Diffusion time effects on MD were confirmed in healthy prostate, but this was only for the long diffusion time STEAM MD which was 24% lower relative to the short OGSE and medium PGSE MD in the PZ and 14% lower in the CG; in contrast the OGSE and PGSE MD values did not differ in either region. A previous study using only STEAM is in partial agreement in that they showed long diffusion time effects in benign PZ, albeit a much smaller effect than we see in healthy controls, but not in benign transition zone (part of CG) in prostate cancer patients³. Further, OGSE at 17 and 33 Hz appear to give similar diffusion coefficients as PGSE (0 Hz) in benign tissue of prostate cancer patients⁴ in agreement with our results.
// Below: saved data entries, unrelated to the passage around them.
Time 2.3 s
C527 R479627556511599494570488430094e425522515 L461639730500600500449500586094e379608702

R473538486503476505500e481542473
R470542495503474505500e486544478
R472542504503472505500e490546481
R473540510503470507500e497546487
The strong positive linear correlations between both OGSE-STEAM and PGSE-STEAM MD differences versus age (27-63 years) in PZ in healthy prostate is a new observation which suggests a fundamental diffusion time sensitivity to age related micro-structural changes presumed to be from decreases in glandular and cellular density. As 80% of prostate cancer originates from the glandular epithelium within the peripheral zone, this observed phenomenon may explain the inverse relationship between benign prostatic hyperplasia and incidence of prostate cancer².